Israr Ali

Personal information
- Born: 1 May 1927 Jalandhar, Punjab Province, British India
- Died: 1 February 2016 (aged 88) Okara, Pakistan
- Batting: Left-handed
- Bowling: Left-arm fast-medium
- Role: Allrounder

International information
- National side: Pakistan (1952–1959);
- Test debut (cap 6): 16 October 1952 v India
- Last Test: 21 November 1959 v Australia

Career statistics
| Competition | Test | First-class |
| Matches | 4 | 40 |
| Runs scored | 33 | 1,130 |
| Batting average | 4.71 | 20.54 |
| 100s/50s | 0/0 | 0/6 |
| Top score | 10 | 79 |
| Balls bowled | 318 | 6,190 |
| Wickets | 6 | 114 |
| Bowling average | 27.50 | 22.63 |
| 5 wickets in innings | 0 | 6 |
| 10 wickets in match | 0 | 1 |
| Best bowling | 2/29 | 9/58 |
| Catches/stumpings | 1/– | 22/– |
- Source: CricketArchive, 12 July 2019

= Israr Ali =

Pakistani cricketer (1927–2016)

Israr Ali (1 May 1927 – 1 February 2016) was a member of Pakistan's first Test team that played against India in India in 1952–53. Born in Jalandhar, British India, Israr was an allrounder.
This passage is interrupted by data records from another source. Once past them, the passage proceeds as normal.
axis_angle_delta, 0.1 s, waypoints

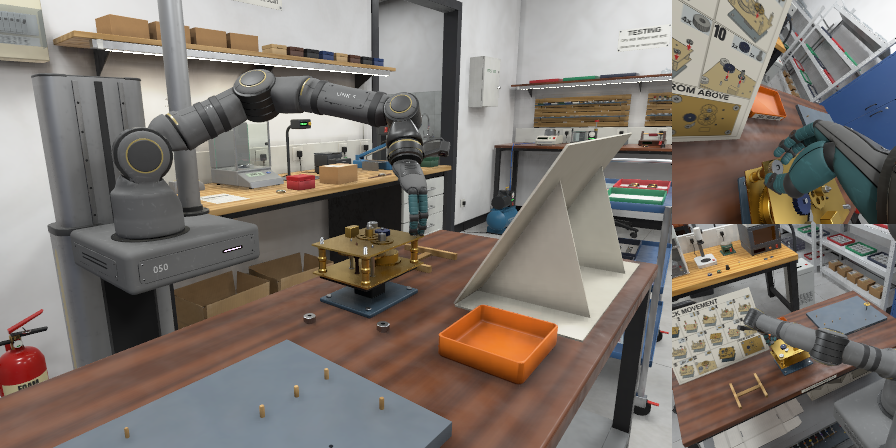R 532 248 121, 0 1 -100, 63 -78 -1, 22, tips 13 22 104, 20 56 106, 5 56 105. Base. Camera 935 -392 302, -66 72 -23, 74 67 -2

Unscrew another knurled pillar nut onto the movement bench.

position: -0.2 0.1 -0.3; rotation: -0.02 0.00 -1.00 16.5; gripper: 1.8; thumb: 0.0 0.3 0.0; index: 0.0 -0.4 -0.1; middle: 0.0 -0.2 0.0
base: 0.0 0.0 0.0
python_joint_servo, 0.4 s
He played two Tests as a top-order batsman in 1952–53 with huge success, then two more against the visiting Australians in 1959–60 as a lower order batsman and opening bowler, taking 6 wickets at 25.66, dismissing Les Favell four times.
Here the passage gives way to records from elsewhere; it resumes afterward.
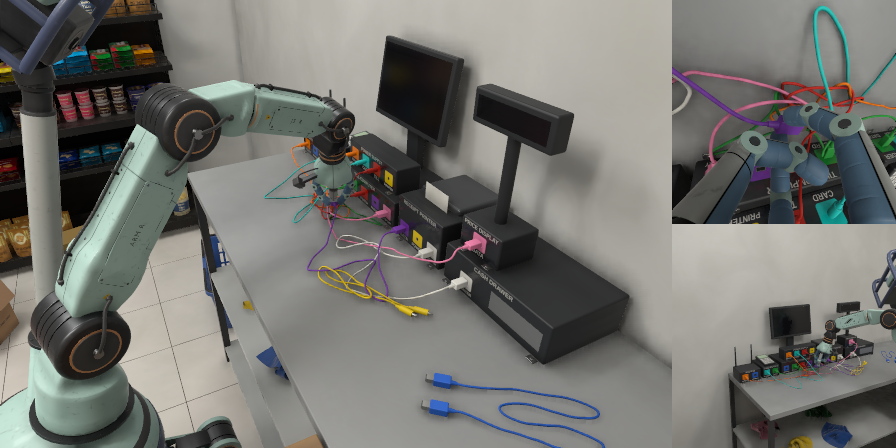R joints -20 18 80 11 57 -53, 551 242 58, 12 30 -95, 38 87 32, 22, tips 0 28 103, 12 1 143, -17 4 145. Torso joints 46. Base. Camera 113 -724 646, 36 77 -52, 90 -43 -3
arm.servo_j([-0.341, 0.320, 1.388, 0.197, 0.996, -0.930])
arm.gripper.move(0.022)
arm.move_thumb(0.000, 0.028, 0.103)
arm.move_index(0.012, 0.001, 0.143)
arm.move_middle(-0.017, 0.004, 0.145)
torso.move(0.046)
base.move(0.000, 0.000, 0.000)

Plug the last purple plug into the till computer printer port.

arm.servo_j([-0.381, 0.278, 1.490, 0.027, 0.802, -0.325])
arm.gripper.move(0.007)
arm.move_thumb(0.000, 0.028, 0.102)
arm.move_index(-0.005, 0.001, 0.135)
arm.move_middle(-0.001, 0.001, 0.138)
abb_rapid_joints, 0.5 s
In 1957–58, playing for Bahawalpur against Punjab A in the Quaid-i-Azam Trophy, he took 9 for 58 in one innings (11 for 88 in the match). In the quarter-finals of the competition that season, he took 6 for 1 (figures of 11–10–1–6) to dismiss Dacca University for 39, after hitting his highest score of 79.
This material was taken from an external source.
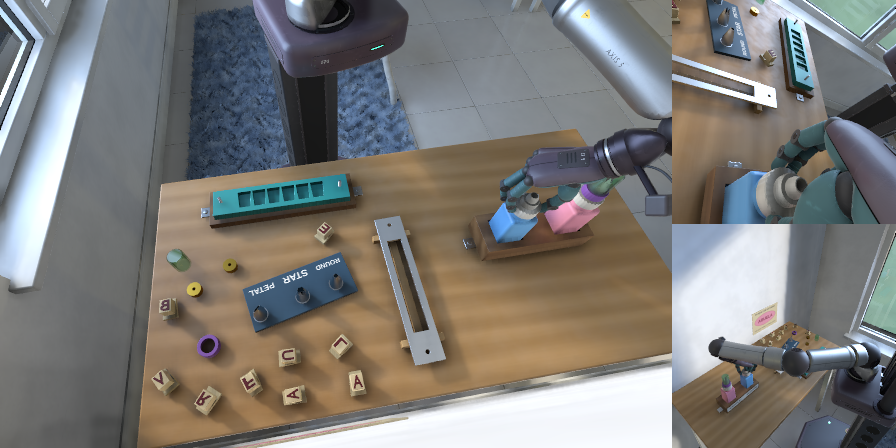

His career began in the 1946–47 Ranji Trophy and ended in 1960–61. He played the 1959 English season as a professional for Bacup in the Lancashire League, making 912 runs at 50.66 and taking 48 wickets at 22.95.

On the death of Aslam Khokhar on 22 January 2011, Israr Ali became Pakistan's oldest living Test cricketer. He died on 1 February 2016 at the age of 88.